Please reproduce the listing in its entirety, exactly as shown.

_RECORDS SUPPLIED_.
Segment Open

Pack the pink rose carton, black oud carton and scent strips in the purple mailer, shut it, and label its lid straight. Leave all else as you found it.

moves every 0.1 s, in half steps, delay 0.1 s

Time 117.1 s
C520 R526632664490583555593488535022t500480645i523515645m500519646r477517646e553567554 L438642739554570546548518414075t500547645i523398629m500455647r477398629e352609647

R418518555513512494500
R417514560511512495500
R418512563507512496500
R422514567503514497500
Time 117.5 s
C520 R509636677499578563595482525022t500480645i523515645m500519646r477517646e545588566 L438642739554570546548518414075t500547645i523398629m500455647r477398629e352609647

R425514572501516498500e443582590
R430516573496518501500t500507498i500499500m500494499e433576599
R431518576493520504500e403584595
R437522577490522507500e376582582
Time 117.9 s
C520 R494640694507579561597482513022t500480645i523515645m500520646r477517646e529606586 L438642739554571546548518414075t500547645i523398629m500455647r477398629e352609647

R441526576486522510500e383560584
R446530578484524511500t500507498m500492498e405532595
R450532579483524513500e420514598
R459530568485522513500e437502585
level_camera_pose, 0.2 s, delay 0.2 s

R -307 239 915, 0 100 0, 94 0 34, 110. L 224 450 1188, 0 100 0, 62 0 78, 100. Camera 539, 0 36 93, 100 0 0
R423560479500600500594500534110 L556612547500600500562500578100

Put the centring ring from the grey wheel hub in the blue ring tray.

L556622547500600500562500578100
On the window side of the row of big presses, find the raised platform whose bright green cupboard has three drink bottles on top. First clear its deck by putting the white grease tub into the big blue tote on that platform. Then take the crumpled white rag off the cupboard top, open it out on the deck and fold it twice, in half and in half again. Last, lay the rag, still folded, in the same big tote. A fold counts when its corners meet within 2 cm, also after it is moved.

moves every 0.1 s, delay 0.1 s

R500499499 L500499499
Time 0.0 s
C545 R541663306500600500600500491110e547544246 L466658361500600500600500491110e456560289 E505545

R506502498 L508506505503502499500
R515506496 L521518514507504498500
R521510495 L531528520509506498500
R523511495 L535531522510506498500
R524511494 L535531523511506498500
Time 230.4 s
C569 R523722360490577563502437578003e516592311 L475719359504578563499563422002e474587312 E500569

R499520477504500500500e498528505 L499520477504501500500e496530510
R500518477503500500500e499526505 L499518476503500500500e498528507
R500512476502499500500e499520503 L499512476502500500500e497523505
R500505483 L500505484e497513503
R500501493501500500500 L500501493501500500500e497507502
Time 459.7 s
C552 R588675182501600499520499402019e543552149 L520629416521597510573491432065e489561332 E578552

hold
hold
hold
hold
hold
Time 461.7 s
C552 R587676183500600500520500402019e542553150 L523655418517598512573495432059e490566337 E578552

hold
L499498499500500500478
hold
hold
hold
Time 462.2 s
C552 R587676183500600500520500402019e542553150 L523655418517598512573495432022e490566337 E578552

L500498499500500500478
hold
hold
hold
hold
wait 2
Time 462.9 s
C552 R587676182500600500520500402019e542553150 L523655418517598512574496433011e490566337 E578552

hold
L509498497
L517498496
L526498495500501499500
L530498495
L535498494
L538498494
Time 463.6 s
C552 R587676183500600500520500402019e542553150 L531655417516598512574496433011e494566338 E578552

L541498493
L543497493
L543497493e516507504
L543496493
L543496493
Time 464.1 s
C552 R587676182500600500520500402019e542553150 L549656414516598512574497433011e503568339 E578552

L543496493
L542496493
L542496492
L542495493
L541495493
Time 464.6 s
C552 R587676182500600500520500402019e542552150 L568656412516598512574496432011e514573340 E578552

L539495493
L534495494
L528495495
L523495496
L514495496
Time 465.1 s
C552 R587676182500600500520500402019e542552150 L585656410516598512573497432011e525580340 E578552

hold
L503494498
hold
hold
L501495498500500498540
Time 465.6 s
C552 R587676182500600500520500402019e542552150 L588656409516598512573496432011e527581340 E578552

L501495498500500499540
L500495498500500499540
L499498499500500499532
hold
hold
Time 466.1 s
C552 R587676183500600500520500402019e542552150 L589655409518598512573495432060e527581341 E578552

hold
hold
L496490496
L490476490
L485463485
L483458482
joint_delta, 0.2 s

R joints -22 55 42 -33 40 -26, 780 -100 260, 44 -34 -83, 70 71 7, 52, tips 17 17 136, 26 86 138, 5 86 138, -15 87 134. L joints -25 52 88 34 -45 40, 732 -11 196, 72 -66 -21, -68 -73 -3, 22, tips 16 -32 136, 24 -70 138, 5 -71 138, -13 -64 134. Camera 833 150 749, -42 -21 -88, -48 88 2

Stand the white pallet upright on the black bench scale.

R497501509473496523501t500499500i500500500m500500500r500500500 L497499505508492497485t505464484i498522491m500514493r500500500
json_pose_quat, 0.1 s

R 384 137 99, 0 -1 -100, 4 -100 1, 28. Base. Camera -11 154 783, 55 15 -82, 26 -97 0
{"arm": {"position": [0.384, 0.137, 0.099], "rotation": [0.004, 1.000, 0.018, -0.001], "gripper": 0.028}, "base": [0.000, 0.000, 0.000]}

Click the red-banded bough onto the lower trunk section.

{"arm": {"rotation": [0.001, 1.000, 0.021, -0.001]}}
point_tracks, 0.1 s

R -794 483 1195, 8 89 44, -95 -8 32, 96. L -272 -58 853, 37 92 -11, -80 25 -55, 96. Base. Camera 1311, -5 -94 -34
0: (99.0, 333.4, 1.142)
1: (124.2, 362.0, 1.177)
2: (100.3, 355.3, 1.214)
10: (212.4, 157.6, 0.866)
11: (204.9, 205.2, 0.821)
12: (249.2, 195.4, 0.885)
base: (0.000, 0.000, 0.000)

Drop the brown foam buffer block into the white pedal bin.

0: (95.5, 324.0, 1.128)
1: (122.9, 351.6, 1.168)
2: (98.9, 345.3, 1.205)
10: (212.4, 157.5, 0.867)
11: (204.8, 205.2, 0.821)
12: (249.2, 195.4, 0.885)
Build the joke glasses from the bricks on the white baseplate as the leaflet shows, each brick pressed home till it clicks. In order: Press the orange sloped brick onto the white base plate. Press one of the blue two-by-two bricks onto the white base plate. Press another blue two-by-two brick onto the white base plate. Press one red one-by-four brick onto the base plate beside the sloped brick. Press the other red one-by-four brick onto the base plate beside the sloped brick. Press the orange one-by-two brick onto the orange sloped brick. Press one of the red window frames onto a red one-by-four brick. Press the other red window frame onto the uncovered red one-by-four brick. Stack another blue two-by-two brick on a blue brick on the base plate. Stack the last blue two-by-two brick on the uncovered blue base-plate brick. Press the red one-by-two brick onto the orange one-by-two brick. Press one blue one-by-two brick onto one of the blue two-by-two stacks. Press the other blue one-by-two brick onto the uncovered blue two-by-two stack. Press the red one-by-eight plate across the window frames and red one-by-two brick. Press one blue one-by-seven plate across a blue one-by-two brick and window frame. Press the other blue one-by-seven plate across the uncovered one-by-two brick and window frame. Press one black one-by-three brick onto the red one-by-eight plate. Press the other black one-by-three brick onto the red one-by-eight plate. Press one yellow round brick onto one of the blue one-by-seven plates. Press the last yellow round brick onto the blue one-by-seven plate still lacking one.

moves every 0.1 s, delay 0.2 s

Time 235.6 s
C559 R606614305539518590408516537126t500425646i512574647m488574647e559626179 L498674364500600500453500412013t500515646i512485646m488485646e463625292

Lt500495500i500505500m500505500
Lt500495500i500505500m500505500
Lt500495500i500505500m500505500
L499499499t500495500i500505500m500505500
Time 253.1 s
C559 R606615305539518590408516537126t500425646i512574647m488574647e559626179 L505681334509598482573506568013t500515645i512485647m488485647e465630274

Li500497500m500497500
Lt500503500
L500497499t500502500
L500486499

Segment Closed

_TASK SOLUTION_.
Pack the pink rose carton, black oud carton and scent strips in the purple mailer, shut it, and label its lid straight. Leave all else as you found it.

moves every 0.1 s, in half steps, delay 0.1 s

Time 117.1 s
C520 R526632664490583555593488535022t500480645i523515645m500519646r477517646e553567554 L438642739554570546548518414075t500547645i523398629m500455647r477398629e352609647

R418518555513512494500
R417514560511512495500
R418512563507512496500
R422514567503514497500
Time 117.5 s
C520 R509636677499578563595482525022t500480645i523515645m500519646r477517646e545588566 L438642739554570546548518414075t500547645i523398629m500455647r477398629e352609647

R425514572501516498500e443582590
R430516573496518501500t500507498i500499500m500494499e433576599
R431518576493520504500e403584595
R437522577490522507500e376582582
Time 117.9 s
C520 R494640694507579561597482513022t500480645i523515645m500520646r477517646e529606586 L438642739554571546548518414075t500547645i523398629m500455647r477398629e352609647

R441526576486522510500e383560584
R446530578484524511500t500507498m500492498e405532595
R450532579483524513500e420514598
R459530568485522513500e437502585
level_camera_pose, 0.2 s, delay 0.2 s

R -307 239 915, 0 100 0, 94 0 34, 110. L 224 450 1188, 0 100 0, 62 0 78, 100. Camera 539, 0 36 93, 100 0 0
R423560479500600500594500534110 L556612547500600500562500578100

Put the centring ring from the grey wheel hub in the blue ring tray.

L556622547500600500562500578100
On the window side of the row of big presses, find the raised platform whose bright green cupboard has three drink bottles on top. First clear its deck by putting the white grease tub into the big blue tote on that platform. Then take the crumpled white rag off the cupboard top, open it out on the deck and fold it twice, in half and in half again. Last, lay the rag, still folded, in the same big tote. A fold counts when its corners meet within 2 cm, also after it is moved.

moves every 0.1 s, delay 0.1 s

R500499499 L500499499
Time 0.0 s
C545 R541663306500600500600500491110e547544246 L466658361500600500600500491110e456560289 E505545

R506502498 L508506505503502499500
R515506496 L521518514507504498500
R521510495 L531528520509506498500
R523511495 L535531522510506498500
R524511494 L535531523511506498500
Time 230.4 s
C569 R523722360490577563502437578003e516592311 L475719359504578563499563422002e474587312 E500569

R499520477504500500500e498528505 L499520477504501500500e496530510
R500518477503500500500e499526505 L499518476503500500500e498528507
R500512476502499500500e499520503 L499512476502500500500e497523505
R500505483 L500505484e497513503
R500501493501500500500 L500501493501500500500e497507502
Time 459.7 s
C552 R588675182501600499520499402019e543552149 L520629416521597510573491432065e489561332 E578552

hold
hold
hold
hold
hold
Time 461.7 s
C552 R587676183500600500520500402019e542553150 L523655418517598512573495432059e490566337 E578552

hold
L499498499500500500478
hold
hold
hold
Time 462.2 s
C552 R587676183500600500520500402019e542553150 L523655418517598512573495432022e490566337 E578552

L500498499500500500478
hold
hold
hold
hold
wait 2
Time 462.9 s
C552 R587676182500600500520500402019e542553150 L523655418517598512574496433011e490566337 E578552

hold
L509498497
L517498496
L526498495500501499500
L530498495
L535498494
L538498494
Time 463.6 s
C552 R587676183500600500520500402019e542553150 L531655417516598512574496433011e494566338 E578552

L541498493
L543497493
L543497493e516507504
L543496493
L543496493
Time 464.1 s
C552 R587676182500600500520500402019e542553150 L549656414516598512574497433011e503568339 E578552

L543496493
L542496493
L542496492
L542495493
L541495493
Time 464.6 s
C552 R587676182500600500520500402019e542552150 L568656412516598512574496432011e514573340 E578552

L539495493
L534495494
L528495495
L523495496
L514495496
Time 465.1 s
C552 R587676182500600500520500402019e542552150 L585656410516598512573497432011e525580340 E578552

hold
L503494498
hold
hold
L501495498500500498540
Time 465.6 s
C552 R587676182500600500520500402019e542552150 L588656409516598512573496432011e527581340 E578552

L501495498500500499540
L500495498500500499540
L499498499500500499532
hold
hold
Time 466.1 s
C552 R587676183500600500520500402019e542552150 L589655409518598512573495432060e527581341 E578552

hold
hold
L496490496
L490476490
L485463485
L483458482
joint_delta, 0.2 s

R joints -22 55 42 -33 40 -26, 780 -100 260, 44 -34 -83, 70 71 7, 52, tips 17 17 136, 26 86 138, 5 86 138, -15 87 134. L joints -25 52 88 34 -45 40, 732 -11 196, 72 -66 -21, -68 -73 -3, 22, tips 16 -32 136, 24 -70 138, 5 -71 138, -13 -64 134. Camera 833 150 749, -42 -21 -88, -48 88 2

Stand the white pallet upright on the black bench scale.

R497501509473496523501t500499500i500500500m500500500r500500500 L497499505508492497485t505464484i498522491m500514493r500500500
json_pose_quat, 0.1 s

R 384 137 99, 0 -1 -100, 4 -100 1, 28. Base. Camera -11 154 783, 55 15 -82, 26 -97 0
{"arm": {"position": [0.384, 0.137, 0.099], "rotation": [0.004, 1.000, 0.018, -0.001], "gripper": 0.028}, "base": [0.000, 0.000, 0.000]}

Click the red-banded bough onto the lower trunk section.

{"arm": {"rotation": [0.001, 1.000, 0.021, -0.001]}}
point_tracks, 0.1 s

R -794 483 1195, 8 89 44, -95 -8 32, 96. L -272 -58 853, 37 92 -11, -80 25 -55, 96. Base. Camera 1311, -5 -94 -34
0: (99.0, 333.4, 1.142)
1: (124.2, 362.0, 1.177)
2: (100.3, 355.3, 1.214)
10: (212.4, 157.6, 0.866)
11: (204.9, 205.2, 0.821)
12: (249.2, 195.4, 0.885)
base: (0.000, 0.000, 0.000)

Drop the brown foam buffer block into the white pedal bin.

0: (95.5, 324.0, 1.128)
1: (122.9, 351.6, 1.168)
2: (98.9, 345.3, 1.205)
10: (212.4, 157.5, 0.867)
11: (204.8, 205.2, 0.821)
12: (249.2, 195.4, 0.885)
Build the joke glasses from the bricks on the white baseplate as the leaflet shows, each brick pressed home till it clicks. In order: Press the orange sloped brick onto the white base plate. Press one of the blue two-by-two bricks onto the white base plate. Press another blue two-by-two brick onto the white base plate. Press one red one-by-four brick onto the base plate beside the sloped brick. Press the other red one-by-four brick onto the base plate beside the sloped brick. Press the orange one-by-two brick onto the orange sloped brick. Press one of the red window frames onto a red one-by-four brick. Press the other red window frame onto the uncovered red one-by-four brick. Stack another blue two-by-two brick on a blue brick on the base plate. Stack the last blue two-by-two brick on the uncovered blue base-plate brick. Press the red one-by-two brick onto the orange one-by-two brick. Press one blue one-by-two brick onto one of the blue two-by-two stacks. Press the other blue one-by-two brick onto the uncovered blue two-by-two stack. Press the red one-by-eight plate across the window frames and red one-by-two brick. Press one blue one-by-seven plate across a blue one-by-two brick and window frame. Press the other blue one-by-seven plate across the uncovered one-by-two brick and window frame. Press one black one-by-three brick onto the red one-by-eight plate. Press the other black one-by-three brick onto the red one-by-eight plate. Press one yellow round brick onto one of the blue one-by-seven plates. Press the last yellow round brick onto the blue one-by-seven plate still lacking one.

moves every 0.1 s, delay 0.2 s

Time 235.6 s
C559 R606614305539518590408516537126t500425646i512574647m488574647e559626179 L498674364500600500453500412013t500515646i512485646m488485646e463625292

Lt500495500i500505500m500505500
Lt500495500i500505500m500505500
Lt500495500i500505500m500505500
L499499499t500495500i500505500m500505500
Time 253.1 s
C559 R606615305539518590408516537126t500425646i512574647m488574647e559626179 L505681334509598482573506568013t500515645i512485647m488485647e465630274

Li500497500m500497500
Lt500503500
L500497499t500502500
L500486499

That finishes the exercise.